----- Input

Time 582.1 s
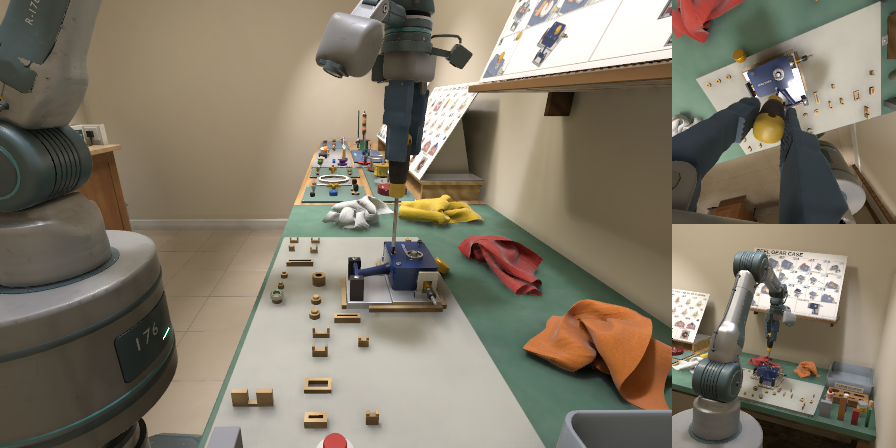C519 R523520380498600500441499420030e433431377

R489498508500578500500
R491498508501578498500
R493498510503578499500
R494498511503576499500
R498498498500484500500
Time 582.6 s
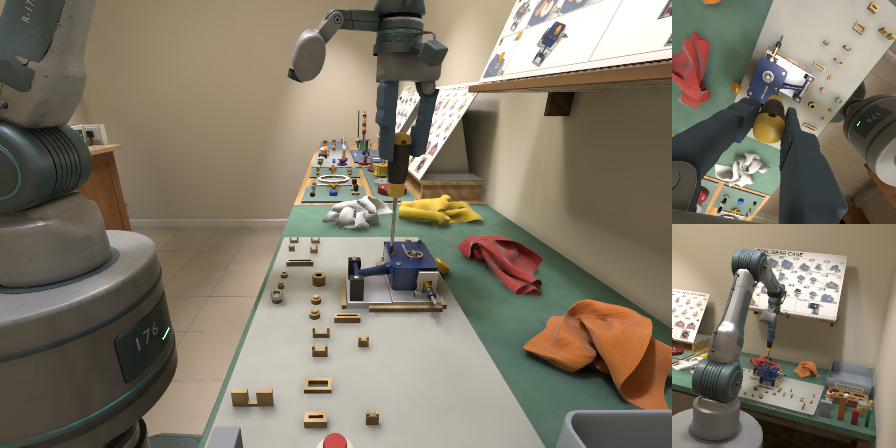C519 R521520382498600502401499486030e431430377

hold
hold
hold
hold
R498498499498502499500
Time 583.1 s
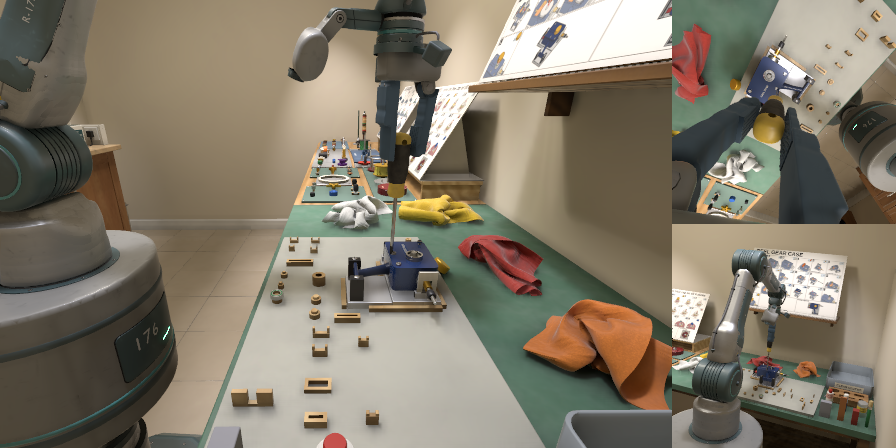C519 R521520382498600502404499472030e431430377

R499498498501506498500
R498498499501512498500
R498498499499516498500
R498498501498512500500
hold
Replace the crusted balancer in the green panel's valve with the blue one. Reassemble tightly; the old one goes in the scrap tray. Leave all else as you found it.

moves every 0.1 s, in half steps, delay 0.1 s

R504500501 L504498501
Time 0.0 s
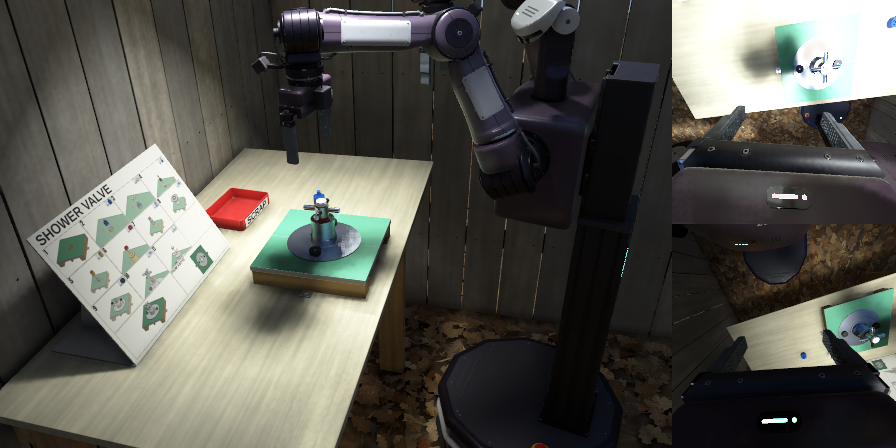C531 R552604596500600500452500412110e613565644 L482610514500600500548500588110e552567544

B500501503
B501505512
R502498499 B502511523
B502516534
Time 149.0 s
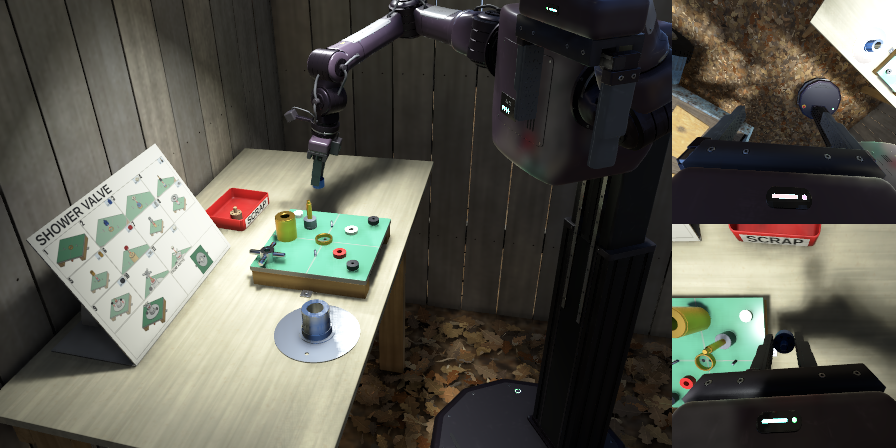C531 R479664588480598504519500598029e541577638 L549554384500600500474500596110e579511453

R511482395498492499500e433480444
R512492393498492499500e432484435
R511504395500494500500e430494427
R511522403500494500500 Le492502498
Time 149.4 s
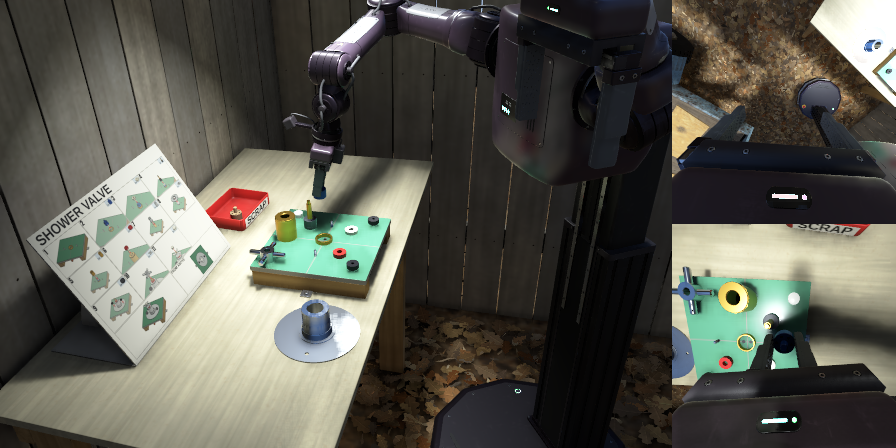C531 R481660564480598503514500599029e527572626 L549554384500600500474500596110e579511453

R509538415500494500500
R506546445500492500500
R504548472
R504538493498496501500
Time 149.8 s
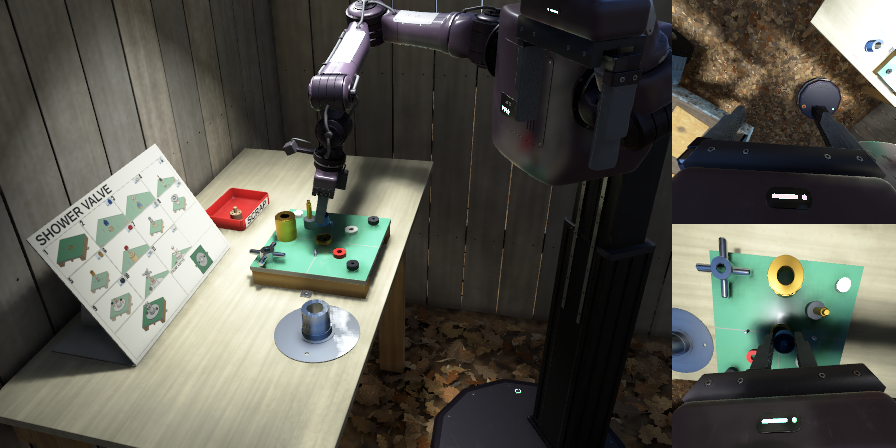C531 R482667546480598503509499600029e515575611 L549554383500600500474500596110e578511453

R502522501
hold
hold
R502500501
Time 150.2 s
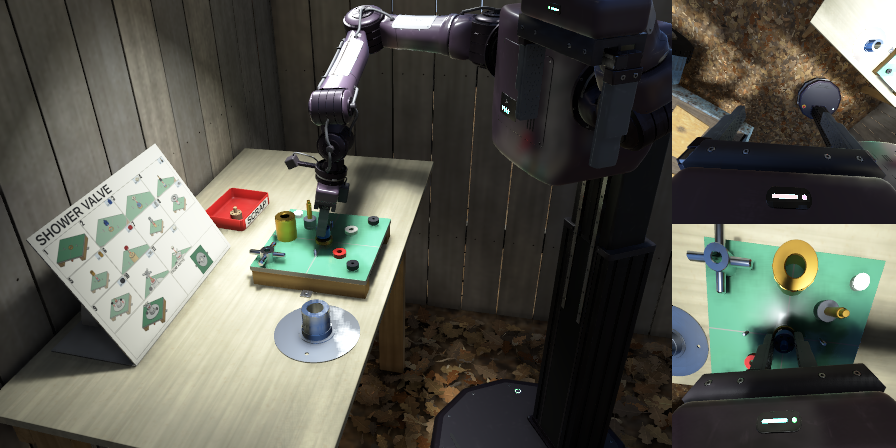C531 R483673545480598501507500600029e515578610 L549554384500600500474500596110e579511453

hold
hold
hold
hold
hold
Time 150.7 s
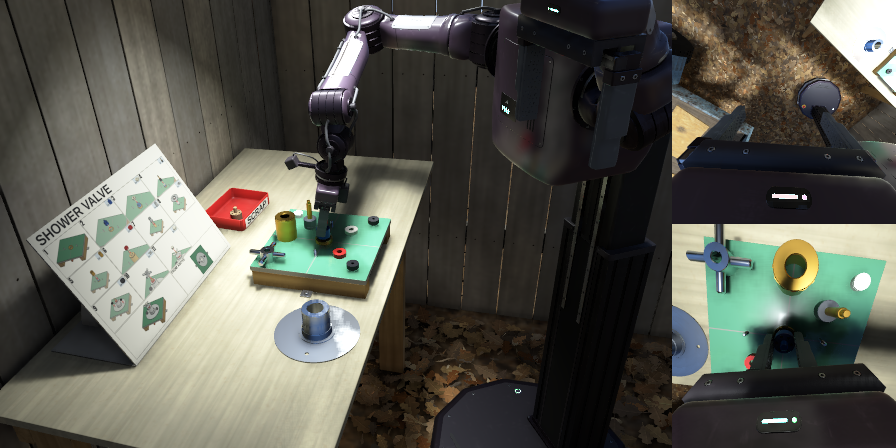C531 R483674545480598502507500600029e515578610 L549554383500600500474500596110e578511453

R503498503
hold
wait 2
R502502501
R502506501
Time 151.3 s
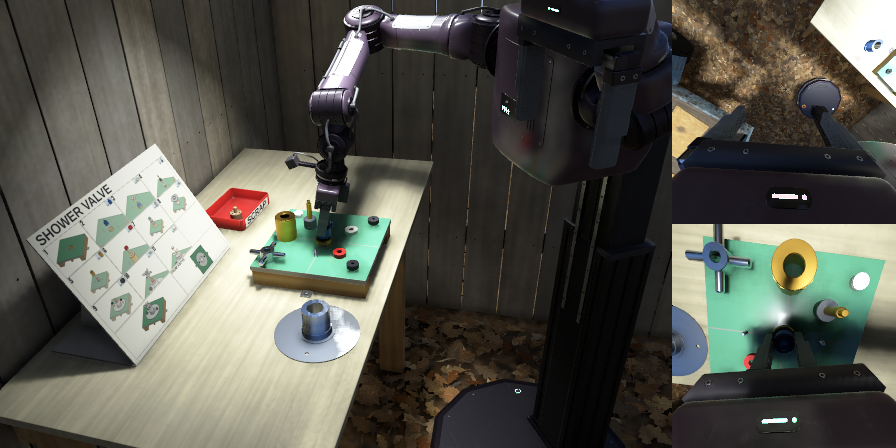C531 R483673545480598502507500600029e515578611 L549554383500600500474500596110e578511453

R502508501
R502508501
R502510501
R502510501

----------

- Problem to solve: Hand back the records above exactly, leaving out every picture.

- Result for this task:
Time 582.1 s
C519 R523520380498600500441499420030e433431377

R489498508500578500500
R491498508501578498500
R493498510503578499500
R494498511503576499500
R498498498500484500500
Time 582.6 s
C519 R521520382498600502401499486030e431430377

hold
hold
hold
hold
R498498499498502499500
Time 583.1 s
C519 R521520382498600502404499472030e431430377

R499498498501506498500
R498498499501512498500
R498498499499516498500
R498498501498512500500
hold
Replace the crusted balancer in the green panel's valve with the blue one. Reassemble tightly; the old one goes in the scrap tray. Leave all else as you found it.

moves every 0.1 s, in half steps, delay 0.1 s

R504500501 L504498501
Time 0.0 s
C531 R552604596500600500452500412110e613565644 L482610514500600500548500588110e552567544

B500501503
B501505512
R502498499 B502511523
B502516534
Time 149.0 s
C531 R479664588480598504519500598029e541577638 L549554384500600500474500596110e579511453

R511482395498492499500e433480444
R512492393498492499500e432484435
R511504395500494500500e430494427
R511522403500494500500 Le492502498
Time 149.4 s
C531 R481660564480598503514500599029e527572626 L549554384500600500474500596110e579511453

R509538415500494500500
R506546445500492500500
R504548472
R504538493498496501500
Time 149.8 s
C531 R482667546480598503509499600029e515575611 L549554383500600500474500596110e578511453

R502522501
hold
hold
R502500501
Time 150.2 s
C531 R483673545480598501507500600029e515578610 L549554384500600500474500596110e579511453

hold
hold
hold
hold
hold
Time 150.7 s
C531 R483674545480598502507500600029e515578610 L549554383500600500474500596110e578511453

R503498503
hold
wait 2
R502502501
R502506501
Time 151.3 s
C531 R483673545480598502507500600029e515578611 L549554383500600500474500596110e578511453

R502508501
R502508501
R502510501
R502510501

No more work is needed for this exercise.